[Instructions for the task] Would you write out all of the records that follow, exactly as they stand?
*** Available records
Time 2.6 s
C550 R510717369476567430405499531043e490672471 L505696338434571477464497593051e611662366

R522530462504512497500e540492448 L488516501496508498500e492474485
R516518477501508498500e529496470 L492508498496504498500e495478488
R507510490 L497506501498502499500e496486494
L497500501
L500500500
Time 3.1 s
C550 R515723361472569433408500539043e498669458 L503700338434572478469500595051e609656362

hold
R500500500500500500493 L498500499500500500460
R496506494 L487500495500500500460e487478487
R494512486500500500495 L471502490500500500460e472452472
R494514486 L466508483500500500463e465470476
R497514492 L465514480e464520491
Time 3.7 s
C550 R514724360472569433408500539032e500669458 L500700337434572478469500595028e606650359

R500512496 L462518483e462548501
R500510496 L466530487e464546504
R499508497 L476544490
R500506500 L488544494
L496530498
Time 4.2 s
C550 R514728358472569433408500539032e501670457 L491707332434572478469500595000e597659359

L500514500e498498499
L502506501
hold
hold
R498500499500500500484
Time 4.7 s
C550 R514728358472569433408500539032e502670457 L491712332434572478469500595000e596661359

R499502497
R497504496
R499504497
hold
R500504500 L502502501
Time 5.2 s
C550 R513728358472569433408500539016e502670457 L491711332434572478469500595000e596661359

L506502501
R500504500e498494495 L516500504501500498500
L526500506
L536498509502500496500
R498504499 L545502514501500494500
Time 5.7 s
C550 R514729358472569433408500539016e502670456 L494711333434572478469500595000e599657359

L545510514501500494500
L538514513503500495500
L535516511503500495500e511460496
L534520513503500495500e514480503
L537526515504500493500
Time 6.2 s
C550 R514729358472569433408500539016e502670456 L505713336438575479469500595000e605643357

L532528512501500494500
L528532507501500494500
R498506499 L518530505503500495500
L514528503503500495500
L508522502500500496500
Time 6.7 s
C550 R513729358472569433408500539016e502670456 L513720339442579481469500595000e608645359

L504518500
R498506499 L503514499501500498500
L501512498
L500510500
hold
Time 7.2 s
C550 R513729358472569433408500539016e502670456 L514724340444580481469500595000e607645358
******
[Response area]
Time 2.6 s
C550 R510717369476567430405499531043e490672471 L505696338434571477464497593051e611662366

R522530462504512497500e540492448 L488516501496508498500e492474485
R516518477501508498500e529496470 L492508498496504498500e495478488
R507510490 L497506501498502499500e496486494
L497500501
L500500500
Time 3.1 s
C550 R515723361472569433408500539043e498669458 L503700338434572478469500595051e609656362

hold
R500500500500500500493 L498500499500500500460
R496506494 L487500495500500500460e487478487
R494512486500500500495 L471502490500500500460e472452472
R494514486 L466508483500500500463e465470476
R497514492 L465514480e464520491
Time 3.7 s
C550 R514724360472569433408500539032e500669458 L500700337434572478469500595028e606650359

R500512496 L462518483e462548501
R500510496 L466530487e464546504
R499508497 L476544490
R500506500 L488544494
L496530498
Time 4.2 s
C550 R514728358472569433408500539032e501670457 L491707332434572478469500595000e597659359

L500514500e498498499
L502506501
hold
hold
R498500499500500500484
Time 4.7 s
C550 R514728358472569433408500539032e502670457 L491712332434572478469500595000e596661359

R499502497
R497504496
R499504497
hold
R500504500 L502502501
Time 5.2 s
C550 R513728358472569433408500539016e502670457 L491711332434572478469500595000e596661359

L506502501
R500504500e498494495 L516500504501500498500
L526500506
L536498509502500496500
R498504499 L545502514501500494500
Time 5.7 s
C550 R514729358472569433408500539016e502670456 L494711333434572478469500595000e599657359

L545510514501500494500
L538514513503500495500
L535516511503500495500e511460496
L534520513503500495500e514480503
L537526515504500493500
Time 6.2 s
C550 R514729358472569433408500539016e502670456 L505713336438575479469500595000e605643357

L532528512501500494500
L528532507501500494500
R498506499 L518530505503500495500
L514528503503500495500
L508522502500500496500
Time 6.7 s
C550 R513729358472569433408500539016e502670456 L513720339442579481469500595000e608645359

L504518500
R498506499 L503514499501500498500
L501512498
L500510500
hold
Time 7.2 s
C550 R513729358472569433408500539016e502670456 L514724340444580481469500595000e607645358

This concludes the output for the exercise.